In this Sunday’s second reading, we will hear St. Paul speak about freedom. “For freedom, Christ set us free; so stand firm and do not submit again to the yoke of slavery…For you were called to freedom, brothers and sisters” (Gal 5). In Christ, we are free! When we first hear this, it may not mean much. But, when we contrast life in Christ and His Spirit against life in the flesh (as St. Paul does later in the reading), it means everything.
This might hit home most with people when it comes to living chastity (sexual purity). The greatest example of slavery to sin in the modern world is pornography. Priests have said for many years now that pornography is the most confessed sin. Marriages are being ruined, families are being destroyed, and careers are being lost to the addiction and slavery of pornography. And, kids have the target audience of those in the pornographic industry. Their thinking is that if they get them at a young age, they get them for life. A few years ago, the parents of a 9-year-old boy came to me, horrified that their son and his friends had been looking at pornography. 9 years old! When I speak to young people, particularly young men, about pornography, I tell them that this is what happens: that no one starts with pornography as a teenager (or younger) thinking they’ll do it for the rest of their life, but that’s often what happens.
What is the solution to the problem of the vice of unchastity, particularly pornography? The Grace of Jesus Christ, particularly in the Eucharist and Confession. I tell these same young people that a regular confession can root out the ugly habits of pornography and masturbation. To live in the Grace of Christ means to live in the Spirit. It means to live in freedom! For those who have agonized for so long in the slavery of unchastity, the freedom of chastity is refreshing and life-changing.
How bad is the problem of pornography? The following interview from Zenit.org gives us a sense. To view the full (part 1 of the) interview, please click on today’s title.
Interview With Psychotherapist Peter Kleponis
…In this interview with ZENIT, (Peter Kleponis, a Catholic psychotherapist who specializes in marriage and family therapy) speaks more about the nature of the pornography problem, its causes, and how to address it on the personal and societal levels...
ZENIT: What are the latest statistics on the prevalence of pornography use today?

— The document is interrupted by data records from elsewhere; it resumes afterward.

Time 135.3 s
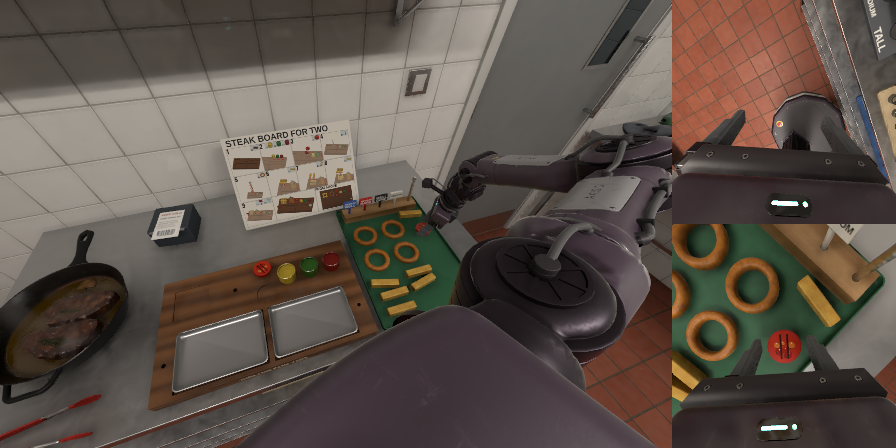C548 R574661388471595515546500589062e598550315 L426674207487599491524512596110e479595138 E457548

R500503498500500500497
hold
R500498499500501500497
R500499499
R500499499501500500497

Kleponis: The prevalence is huge, and even the statistics that we have are underestimates, because this is something that is going on late at night in the privacy of people's homes, so we really don't know how serious it is.

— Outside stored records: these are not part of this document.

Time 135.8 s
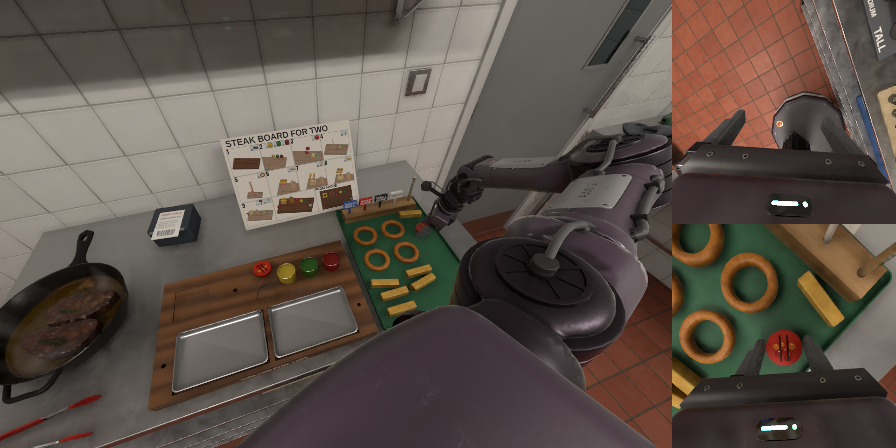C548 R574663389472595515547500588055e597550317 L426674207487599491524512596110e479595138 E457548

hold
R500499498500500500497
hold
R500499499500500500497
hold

What we do know is that it is a $97 billion industry, and $13 billion of that comes from the United States. Also, looking at the sheer number of pornographic Web sites, we see that it's huge.
ZENIT: How does this use compare between men and women?
Kleponis: Currently about 83% of pornography addicts are men, and 17% are women.
For women, it's the chat rooms rather than the visual pornography that they're looking at.
Men and women are wired differently. Men are visually stimulated.
When a man looks at a pornographic image, there is a chemical reaction going on in the brain. Dopamine is released, there is euphoria, and, when combined with sexual arousal and orgasm, it becomes what I call the "perfect recipe" for an addiction. Thus they're going to be more attracted to the pictures and videos.
Women, on the other hand, are more relationally oriented, so they're looking into the chat rooms where they can develop a false persona.
Here they can be anyone they want to be, look anyway they want to look, and engage in these erotic relationships with men on the Internet, all through words.
It is like they're working with this man and writing their own romance novel together -- and that is what they get addicted to. There are some women who do get addicted to the visual pornography, but it is a very small amount.
There are a number of younger women who are forced into this because their boyfriends insist that this be part of their relationship. They fundamentally don't want it, and that's a different issue.
This gets into the issue of what pornography has taught young people.
First of all, it has taught young men and teenage boys that women are there for their own sexual pleasure -- call it the sexual utilitarian philosophy, or on college campuses they call it the "hook-up culture."
This is the belief that it's okay to use someone for your own sexual pleasure.
What this teaches young women is that in order to get a boyfriend and keep him, they have to be sexually active and participate in pornography.
Right now it's a popular thing for women to use their camera phones to take nude pictures of themselves and email them to their boyfriends. They feel that this is what they have to do. Do they like it? No.
If you ask them, deep down inside they feel that it is degrading, and they're very angry about it. But they feel that they're stuck, that it's what they have to do.
Thus you can see where it warps a person's sense of what a healthy, loving relationship really is; they don't learn about respect for one another…
2 comments:
And what IS it with those *bleep* spammers? They don't care that some of their messages about enlarging male body parts and women who want "friends" land in kids' mailboxes.
In a homily heard at mass, yesterday, the priest said that anything that does not originate in God cannot bring freedom.
I thought about this post and the previous one on contraception. It is plain to see that neither originates in God. They both bring about a type of slavery.
Finally, I thought that should I ever be in a conversation, again, where a person says that the teachings of the church on contraception are not from God, but are man-made, I will respectfully respond with the words from that homily in mind.